Samantha Cleaver

It’s safe to say that the start of this school year is unique. Teachers are choosing virtual teaching backgrounds instead of decorating bulletin boards, and they are adding masks to their wardrobes. And one thing that teachers may not have been prepared for? Signing a waiver acknowledging that teaching includes a risk of contracting COVID-19.

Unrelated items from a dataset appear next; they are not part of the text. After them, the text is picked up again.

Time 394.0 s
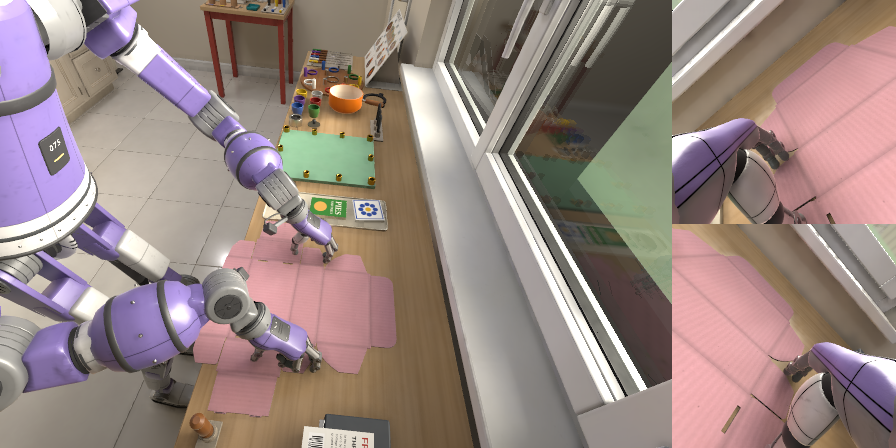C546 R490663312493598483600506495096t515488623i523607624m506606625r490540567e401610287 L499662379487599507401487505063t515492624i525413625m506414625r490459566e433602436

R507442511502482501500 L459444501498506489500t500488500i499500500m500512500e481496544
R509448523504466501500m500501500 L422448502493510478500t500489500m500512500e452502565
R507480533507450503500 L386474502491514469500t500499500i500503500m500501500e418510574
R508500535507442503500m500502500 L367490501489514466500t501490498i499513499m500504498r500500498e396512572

Yes … teaching kids who sniff, sneeze, and cough with abandon has never been a job for germaphobes. But, teachers have never taught through a pandemic and COVID-19 is not a typical flu season.  

Teachers in our WeAreTeachers HELPLINE group on Facebook have been asking questions about teacher COVID-19 waivers. Here are the answers to your questions. Disclaimer that this is not legal advice and is for informational purposes only.

What do these waivers say?

Liability waivers often have a statement that releases the district from responsibility if a teacher gets sick with COVID-19 while teaching. The COVID-19 pandemic, and what happens when school reopens, is so unknown, that districts want to reduce the risk of being sued or being held liable, says Charles R. Gallagher, a lawyer with Gallagher and Associates in St. Petersburg, FL. It’s often a one- or two-page, short waiver, or a sentence within a larger contract. The lesson: read your contract! Even if it’s your twentieth year teaching, this is the year to read the fine print.

Will I have to sign a waiver?

COVID-19 liability waivers have popped up across the country. Coaches in Washoe County, NV were asked to sign waivers during the summer season. Parents have been asked to sign COVID-19 waivers in Berkeley County, SC and St. Petersburg, FL. Lawyers at Gallagher and Associates in St. Petersburg, FL, have received calls about teacher waivers as the school year revs up. On the other hand, Kyle Farmer, a lawyer with the Missouri State Teachers Association (MSTA) in Columbia, MO, has not seen any teacher waivers.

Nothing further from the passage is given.